Thato Moncho (41) who died of cancer on 2 January, was the face and voice behind the landmark Cancer Alliance and SECTION27 court case against the Gauteng Department of Health, litigation that exposed the systemic denial of lifesaving cancer treatment to thousands of patients across Gauteng.
Diagnosed with inflammatory breast cancer in 2020, Thato had her first round of chemotherapy between October 2020 and April 2021. After treatment, she was placed on the waiting list for radiation therapy at Charlotte Maxeke Johannesburg Academic Hospital (CMJAH).
While waiting, without clarity, timelines or accountability, her cancer returned aggressively. She endured another brutal nine-week round of chemotherapy and subsequently a mastectomy.
Despite being diagnosed at stage 2 and being an excellent candidate for radiation therapy – treatment that should have begun within four months of chemotherapy – radiation never materialised.
This injustice marked the beginning of Thato’s extraordinary advocacy journey.
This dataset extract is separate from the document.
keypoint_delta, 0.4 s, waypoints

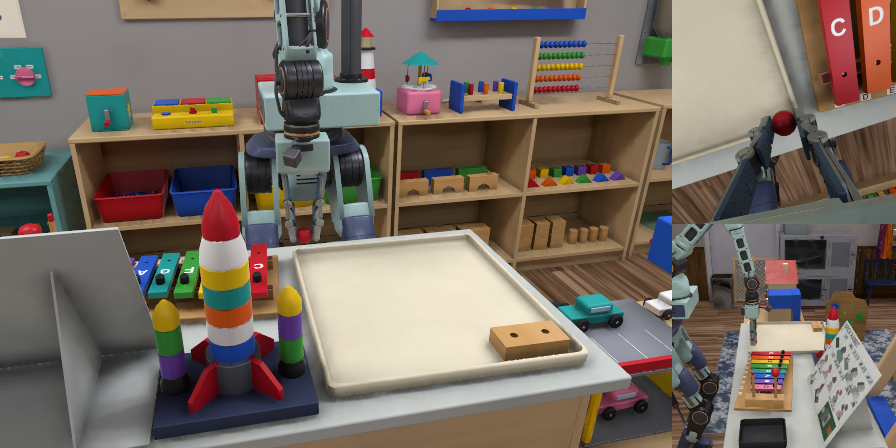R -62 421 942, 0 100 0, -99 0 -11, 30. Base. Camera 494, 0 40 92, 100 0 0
She personally approached the MEC for Health and the CEO of CMJAH, only to be met with explanations of backlogs, understaffing, fire damage and budget constraints. She was told to “have faith”.
Her story became the story of nearly 3 000 cancer patients trapped in radiation backlogs at Charlotte Maxeke.
From the first protest march to the Gauteng Department of Health in November 2022 to the final march in April 2024, Thato stood at the forefront; unwavering, outspoken and courageous.
She publicly challenged President Cyril Ramaphosa to intervene and was named a patient litigant in the case against the Gauteng Department of Health for failing to use R784m allocated to address radiation oncology backlogs. The case, initiated in November 2024, is now proceeding to the Supreme Court of Appeal.
In May 2025, Thato penned a powerful open letter to Gauteng Premier Panyaza Lesufi after his public apology for delays in cancer treatment, an apology she felt came too late. Her words cut through bureaucracy and denial, speaking directly to lived experience, pain and betrayal: “Your apology is too late for cancer patients like me… I live in fear of another recurrence, and my daughter may never get to enjoy her mother because of your arrogance. I would not have had five recurrences if the department had done its work.”
Her last public appearance was at a public symposium convened by the Ahmed Kathrada Foundation, held in remembrance of Babita Deokaran’s courageous fight against corruption in health. There, Thato shared her lived experience of how the health system failed her, and so many others.
Several months before her death she had decided to try to bring a civil case for damages against the MEC for Health in Gauteng and the CEO of CMJAH for negligence and failure to carry out their constitutional obligations to ensure her and others access to healthcare services.
Thato’s greatest heartbreak was that she would not live to see her daughter finish matric – her dying wish.
Fighter to the end
Born and raised in Soweto, where she lived most of her life, Thato was a fitness instructor at a corporate gym until she lost her job during Covid-19. But giving up was never in her DNA.
While undergoing treatment, she secured employment at Virgin Active Glen Vista in December 2021, where she was treated with dignity, respect and compassion until the end.
She also pursued a qualification in sports management, refusing to surrender her future to cancer. Running and boxing became her outlets for strength, resilience and emotional release.
Thato was the sole breadwinner in her family. She leaves behind her 16-year-old daughter – her shining light – and a legacy of a devoted, loving mother who fought not only for herself, but for justice for all cancer patients.
Her legacy
Thato Moncho’s life stands as a powerful indictment of injustice and an enduring call to action. She transformed personal pain into collective resistance, refusing to be silenced while thousands were denied the care they deserved. Her courage forced truth into the public domain, held power to account and reaffirmed that access to healthcare is not a privilege but a constitutional right.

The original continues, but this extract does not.